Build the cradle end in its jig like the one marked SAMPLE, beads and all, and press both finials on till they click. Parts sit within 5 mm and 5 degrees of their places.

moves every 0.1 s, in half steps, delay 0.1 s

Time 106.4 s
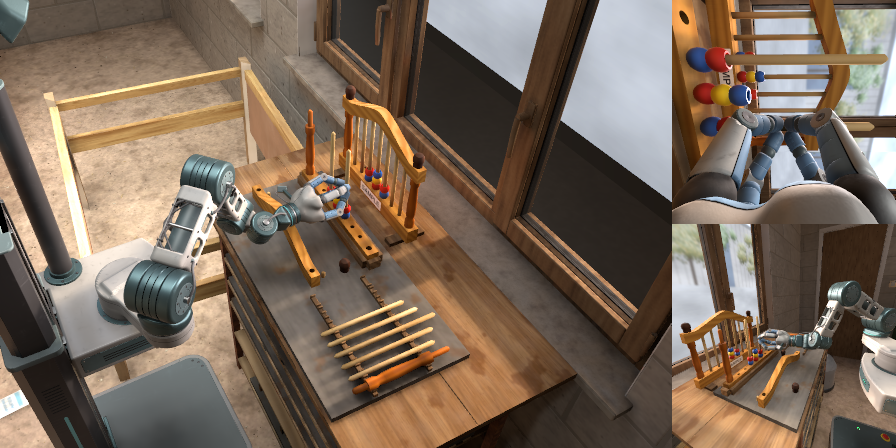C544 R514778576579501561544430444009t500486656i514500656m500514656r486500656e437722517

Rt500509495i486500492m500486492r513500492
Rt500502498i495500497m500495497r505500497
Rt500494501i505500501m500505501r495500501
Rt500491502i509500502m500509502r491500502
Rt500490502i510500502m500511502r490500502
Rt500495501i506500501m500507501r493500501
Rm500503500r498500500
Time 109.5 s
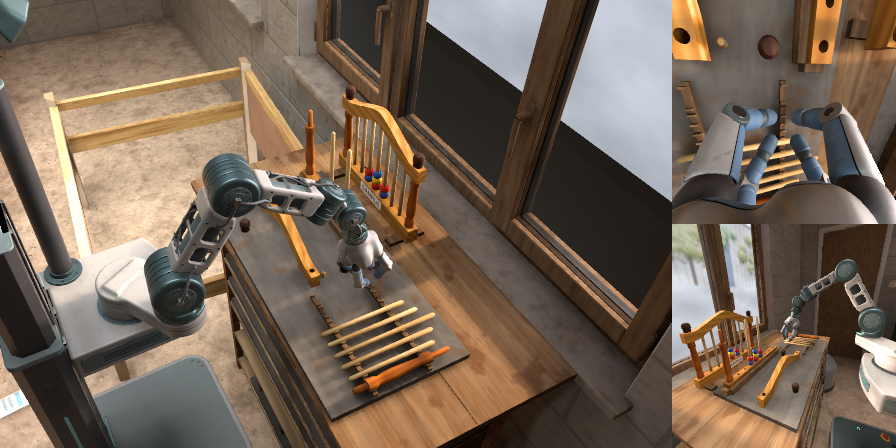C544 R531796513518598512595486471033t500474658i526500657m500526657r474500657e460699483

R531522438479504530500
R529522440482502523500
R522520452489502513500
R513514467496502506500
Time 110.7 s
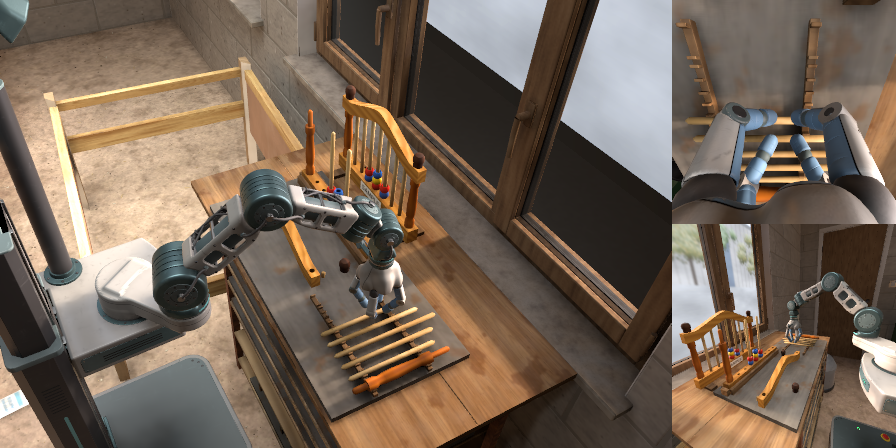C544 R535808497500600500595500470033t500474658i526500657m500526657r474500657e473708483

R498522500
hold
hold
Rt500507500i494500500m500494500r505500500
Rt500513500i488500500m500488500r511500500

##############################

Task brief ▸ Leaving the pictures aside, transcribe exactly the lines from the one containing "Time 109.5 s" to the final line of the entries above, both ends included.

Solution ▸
Time 109.5 s
C544 R531796513518598512595486471033t500474658i526500657m500526657r474500657e460699483

R531522438479504530500
R529522440482502523500
R522520452489502513500
R513514467496502506500
Time 110.7 s
C544 R535808497500600500595500470033t500474658i526500657m500526657r474500657e473708483

R498522500
hold
hold
Rt500507500i494500500m500494500r505500500
Rt500513500i488500500m500488500r511500500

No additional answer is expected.